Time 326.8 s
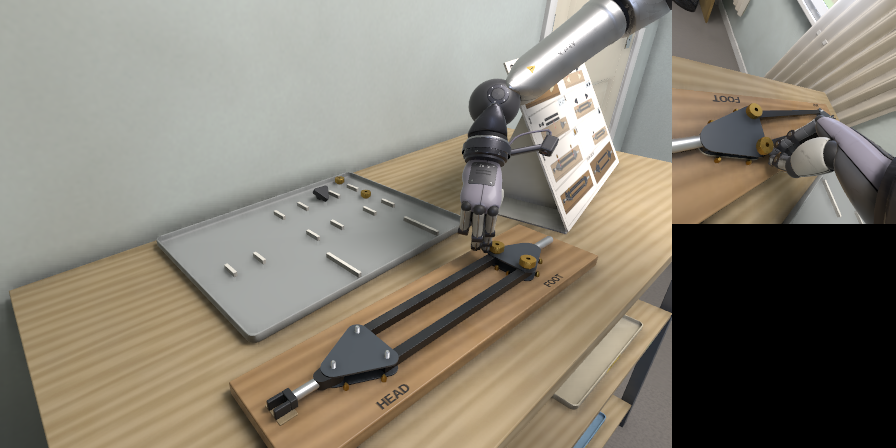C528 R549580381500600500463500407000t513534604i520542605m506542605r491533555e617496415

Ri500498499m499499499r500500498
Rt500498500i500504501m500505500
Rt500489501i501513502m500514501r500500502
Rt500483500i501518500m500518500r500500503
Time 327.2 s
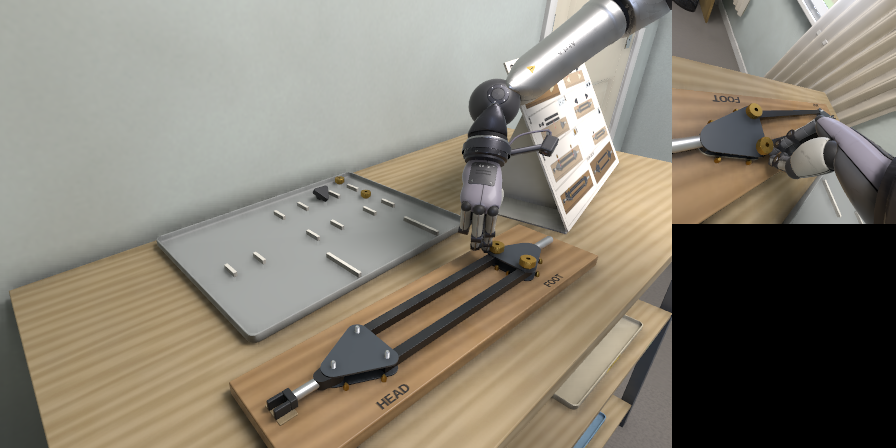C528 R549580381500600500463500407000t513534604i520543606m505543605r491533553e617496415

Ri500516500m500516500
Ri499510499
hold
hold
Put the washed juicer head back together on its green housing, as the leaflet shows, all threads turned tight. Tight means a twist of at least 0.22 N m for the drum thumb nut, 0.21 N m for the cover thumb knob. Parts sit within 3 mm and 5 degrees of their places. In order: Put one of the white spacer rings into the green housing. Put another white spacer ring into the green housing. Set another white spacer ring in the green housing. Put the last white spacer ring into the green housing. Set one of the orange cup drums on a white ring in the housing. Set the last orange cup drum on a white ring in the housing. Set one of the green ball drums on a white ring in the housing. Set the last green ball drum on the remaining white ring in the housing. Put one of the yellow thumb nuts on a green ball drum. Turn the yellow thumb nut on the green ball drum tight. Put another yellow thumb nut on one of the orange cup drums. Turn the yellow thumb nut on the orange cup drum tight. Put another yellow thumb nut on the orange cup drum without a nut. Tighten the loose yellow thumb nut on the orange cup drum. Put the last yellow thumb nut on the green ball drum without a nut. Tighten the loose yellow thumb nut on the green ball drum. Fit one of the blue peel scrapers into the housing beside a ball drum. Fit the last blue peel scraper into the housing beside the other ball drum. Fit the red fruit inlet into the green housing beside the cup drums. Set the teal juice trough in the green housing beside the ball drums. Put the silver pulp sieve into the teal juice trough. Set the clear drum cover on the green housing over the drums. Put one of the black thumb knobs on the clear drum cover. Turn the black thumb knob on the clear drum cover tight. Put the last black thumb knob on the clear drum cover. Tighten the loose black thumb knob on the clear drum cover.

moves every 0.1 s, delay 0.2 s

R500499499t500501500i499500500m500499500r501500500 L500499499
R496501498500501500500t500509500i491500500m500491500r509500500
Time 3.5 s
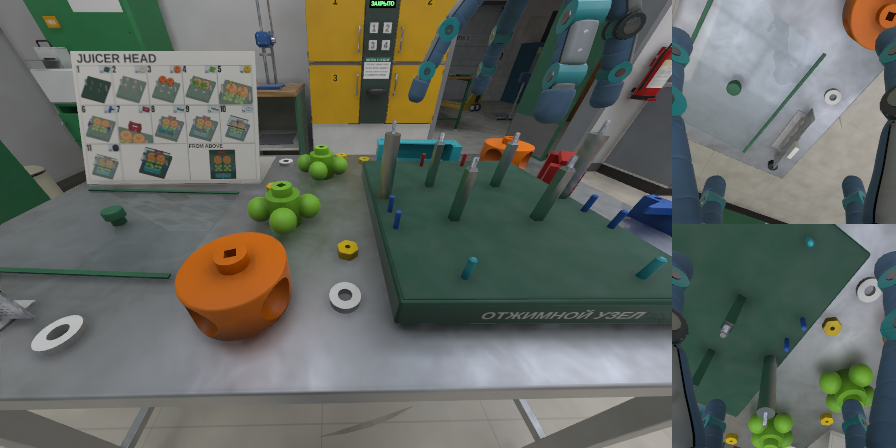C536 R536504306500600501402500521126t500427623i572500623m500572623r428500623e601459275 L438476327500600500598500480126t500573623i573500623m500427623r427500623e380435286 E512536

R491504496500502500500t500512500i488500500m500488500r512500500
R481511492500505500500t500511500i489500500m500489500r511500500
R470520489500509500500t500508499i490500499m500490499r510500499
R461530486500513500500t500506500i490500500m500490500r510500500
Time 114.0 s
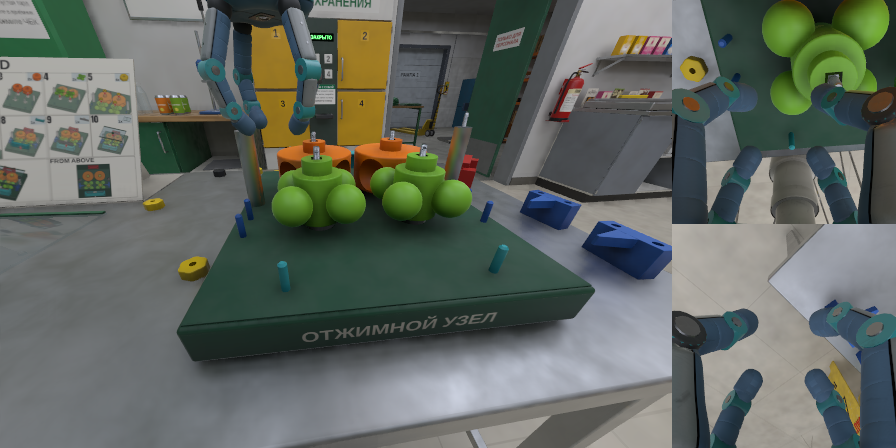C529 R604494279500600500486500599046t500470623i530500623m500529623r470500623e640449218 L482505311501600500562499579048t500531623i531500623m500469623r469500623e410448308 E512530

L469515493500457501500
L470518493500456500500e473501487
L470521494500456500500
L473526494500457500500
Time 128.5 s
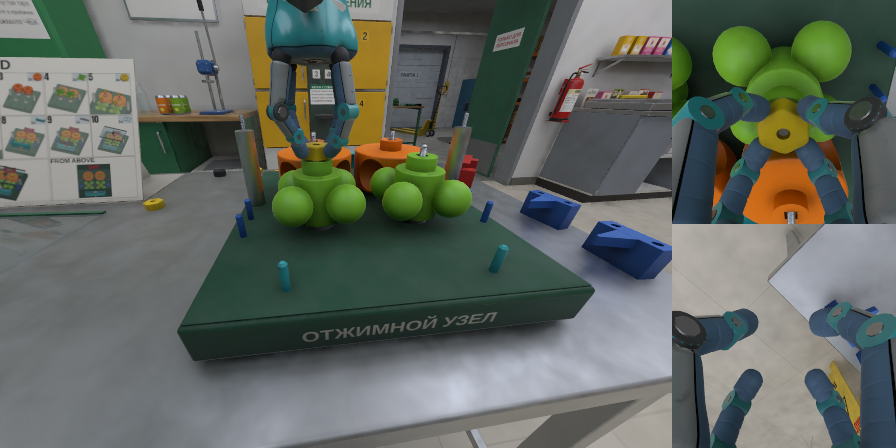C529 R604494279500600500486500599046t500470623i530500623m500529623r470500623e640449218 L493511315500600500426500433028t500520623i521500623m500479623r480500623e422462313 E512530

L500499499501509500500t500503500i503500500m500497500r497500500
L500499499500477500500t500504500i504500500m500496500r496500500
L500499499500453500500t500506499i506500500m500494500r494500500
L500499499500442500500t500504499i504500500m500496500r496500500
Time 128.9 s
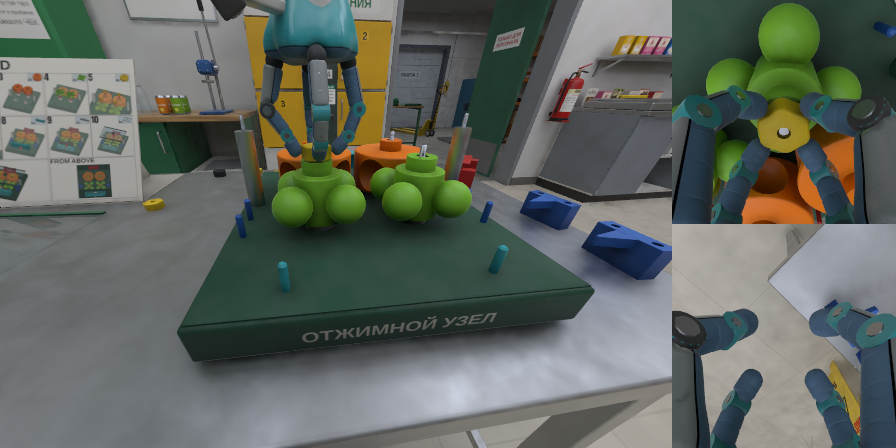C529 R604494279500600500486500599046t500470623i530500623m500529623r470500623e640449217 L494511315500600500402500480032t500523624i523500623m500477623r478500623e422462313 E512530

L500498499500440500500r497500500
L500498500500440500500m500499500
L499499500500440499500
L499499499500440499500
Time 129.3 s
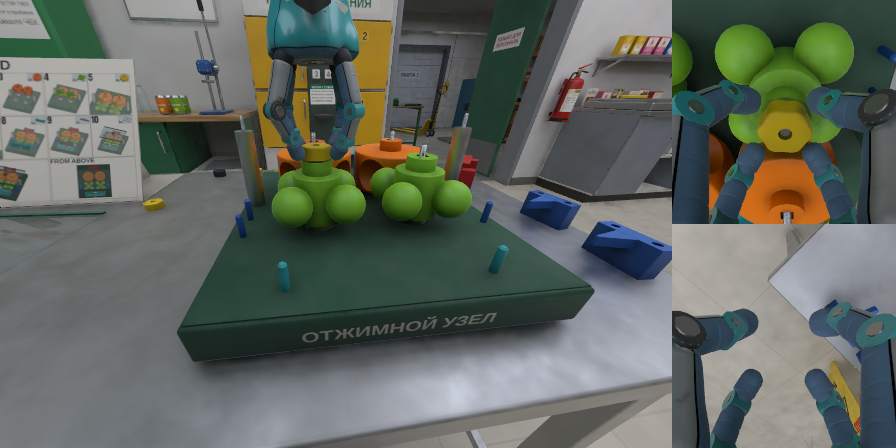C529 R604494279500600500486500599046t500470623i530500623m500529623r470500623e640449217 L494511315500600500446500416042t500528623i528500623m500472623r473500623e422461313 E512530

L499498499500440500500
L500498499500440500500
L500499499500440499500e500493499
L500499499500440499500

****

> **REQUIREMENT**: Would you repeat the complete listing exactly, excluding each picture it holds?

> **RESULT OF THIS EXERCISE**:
Time 326.8 s
C528 R549580381500600500463500407000t513534604i520542605m506542605r491533555e617496415

Ri500498499m499499499r500500498
Rt500498500i500504501m500505500
Rt500489501i501513502m500514501r500500502
Rt500483500i501518500m500518500r500500503
Time 327.2 s
C528 R549580381500600500463500407000t513534604i520543606m505543605r491533553e617496415

Ri500516500m500516500
Ri499510499
hold
hold
Put the washed juicer head back together on its green housing, as the leaflet shows, all threads turned tight. Tight means a twist of at least 0.22 N m for the drum thumb nut, 0.21 N m for the cover thumb knob. Parts sit within 3 mm and 5 degrees of their places. In order: Put one of the white spacer rings into the green housing. Put another white spacer ring into the green housing. Set another white spacer ring in the green housing. Put the last white spacer ring into the green housing. Set one of the orange cup drums on a white ring in the housing. Set the last orange cup drum on a white ring in the housing. Set one of the green ball drums on a white ring in the housing. Set the last green ball drum on the remaining white ring in the housing. Put one of the yellow thumb nuts on a green ball drum. Turn the yellow thumb nut on the green ball drum tight. Put another yellow thumb nut on one of the orange cup drums. Turn the yellow thumb nut on the orange cup drum tight. Put another yellow thumb nut on the orange cup drum without a nut. Tighten the loose yellow thumb nut on the orange cup drum. Put the last yellow thumb nut on the green ball drum without a nut. Tighten the loose yellow thumb nut on the green ball drum. Fit one of the blue peel scrapers into the housing beside a ball drum. Fit the last blue peel scraper into the housing beside the other ball drum. Fit the red fruit inlet into the green housing beside the cup drums. Set the teal juice trough in the green housing beside the ball drums. Put the silver pulp sieve into the teal juice trough. Set the clear drum cover on the green housing over the drums. Put one of the black thumb knobs on the clear drum cover. Turn the black thumb knob on the clear drum cover tight. Put the last black thumb knob on the clear drum cover. Tighten the loose black thumb knob on the clear drum cover.

moves every 0.1 s, delay 0.2 s

R500499499t500501500i499500500m500499500r501500500 L500499499
R496501498500501500500t500509500i491500500m500491500r509500500
Time 3.5 s
C536 R536504306500600501402500521126t500427623i572500623m500572623r428500623e601459275 L438476327500600500598500480126t500573623i573500623m500427623r427500623e380435286 E512536

R491504496500502500500t500512500i488500500m500488500r512500500
R481511492500505500500t500511500i489500500m500489500r511500500
R470520489500509500500t500508499i490500499m500490499r510500499
R461530486500513500500t500506500i490500500m500490500r510500500
Time 114.0 s
C529 R604494279500600500486500599046t500470623i530500623m500529623r470500623e640449218 L482505311501600500562499579048t500531623i531500623m500469623r469500623e410448308 E512530

L469515493500457501500
L470518493500456500500e473501487
L470521494500456500500
L473526494500457500500
Time 128.5 s
C529 R604494279500600500486500599046t500470623i530500623m500529623r470500623e640449218 L493511315500600500426500433028t500520623i521500623m500479623r480500623e422462313 E512530

L500499499501509500500t500503500i503500500m500497500r497500500
L500499499500477500500t500504500i504500500m500496500r496500500
L500499499500453500500t500506499i506500500m500494500r494500500
L500499499500442500500t500504499i504500500m500496500r496500500
Time 128.9 s
C529 R604494279500600500486500599046t500470623i530500623m500529623r470500623e640449217 L494511315500600500402500480032t500523624i523500623m500477623r478500623e422462313 E512530

L500498499500440500500r497500500
L500498500500440500500m500499500
L499499500500440499500
L499499499500440499500
Time 129.3 s
C529 R604494279500600500486500599046t500470623i530500623m500529623r470500623e640449217 L494511315500600500446500416042t500528623i528500623m500472623r473500623e422461313 E512530

L499498499500440500500
L500498499500440500500
L500499499500440499500e500493499
L500499499500440499500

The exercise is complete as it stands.